De steekproefgrootte is verkregen van een E10.5 muis gezichtsbehandeling Prominheid is vrij klein en daarom hebben we de neiging om partijen op te slaan voor eventueel de verwerking en analyse. In dit verband moet pool ectodermale samples 100-150 embryo's te verkrijgen 10 mg weefsel. Een grotere hoeveelheid mesenchym is afgeleid van elk embryo die minder pooling. De opbrengst van gesoniceerd genomisch DNA voor ChIP assay is ongeveer 80 ug van 10 mg gezicht ectoderm. De totale RNA opbrengst is ongeveer 20 ug per 10 mg gezicht ectoderm. Uit een vergelijkende Bradford eiwittest schatten we dat we verkrijgen tot 1 mg eiwit per 10 mg gezicht ectoderm. Zodra de RNA, chromatine of eiwitmonsters in kant kunnen ze worden gebruikt voor verschillende assays waaronder eiwitdetectie, ChIP assay, microarray en RNA-seq. Daarom is dit protocol maakt een grondige analyse van differentiële genexpressie, epigenetische modificatie, en transcriptie factor binding die verantwoordelijk is voor de moleculaire overspraak tussen gezichts-ectoderm en mesenchym tijdens de embryonale ontwikkeling.

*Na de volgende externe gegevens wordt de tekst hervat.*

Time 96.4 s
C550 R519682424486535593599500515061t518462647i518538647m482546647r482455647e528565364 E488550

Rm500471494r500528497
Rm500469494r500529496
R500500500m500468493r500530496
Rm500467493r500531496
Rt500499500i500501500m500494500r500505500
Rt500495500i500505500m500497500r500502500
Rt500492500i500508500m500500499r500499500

Subscription Required. Please recommend JoVE to your librarian.
Disclosures
De auteurs hebben geen concurrerende belangen of andere conflicten in verband met de inhoud van dit artikel.
Acknowledgments
De auteurs willen graag Irene Choi bedanken voor het illustreren van embryo hoofden in figuur 1 en de andere leden van het laboratorium voor hulp en discussie. Dit werk wordt ondersteund door NIH subsidie DE012728 (TW)
Materials
Name | Company | Catalog Number | Comments |
Dispase II (neutral protease, grade II) | Roche | 4942078001 | Make 10 mg/ml Dispase II stock solution in HBS. Aliquot and store at -20 °C . |
RNAlater | Ambion | AM7021 |
References
- Wilkie, A. O., Morriss-Kay, G. M. Genetics of craniofacial development and malformation. Nat. Rev. Genet. 2, 458-468 (2001).
- Gritli-Linde, A. Chapter 2 - The Etiopathogenesis of cleft lip and cleft palate: usefulness and caveats of mouse models. Current Topics in Developmental Biology. 84, 37-138 (2008).
- Schutte, B. C., Murray, J. C. The many faces and factors of orofacial clefts. Human Molecular Genetics. 8, 1-7 (1999).
- Chai, Y., Maxson, R. E. Recent advances in craniofacial morphogenesis. Dev. Dyn. 235, 2353-2375 (2006).
- Jiang, R., Bush, J. O., Lidral, A. C. Development of the upper lip: Morphogenetic and molecular mechanisms. Dev. Dyn. 235, 1152-1166 (2006).
- Reid, B. S., Yang, H., Melvin, V. S., Taketo, M. M., Williams, T. Ectodermal WNT/β-catenin signaling shapes the mouse face. Developmental Biology. 349, 261-269 (2011).
- Feng, W., et al. Spatial and temporal analysis of gene expression during growth and fusion of the mouse facial prominences. PLoS ONE. 4, e8066 (2009).
- Chia, R., Achilli, F., Festing, M. F., Fisher, E. M. The origins and uses of mouse outbred stocks. Nat. Genet. 37 (11), 1181-1186 (2005).
- Nagai, T., Aruga, J., Takada, S., et al. The expression of the mouse Zic1, Zic2, and Zic3 gene suggests an essential role for Zic genes in body pattern formation. Developmental Biology. 182, 299-313 (1997).
- Britsch, S., et al. The transcription factor Sox10 is a key regulator of peripheral glial development. Genes Dev. 15 (1), 66-78 (2001).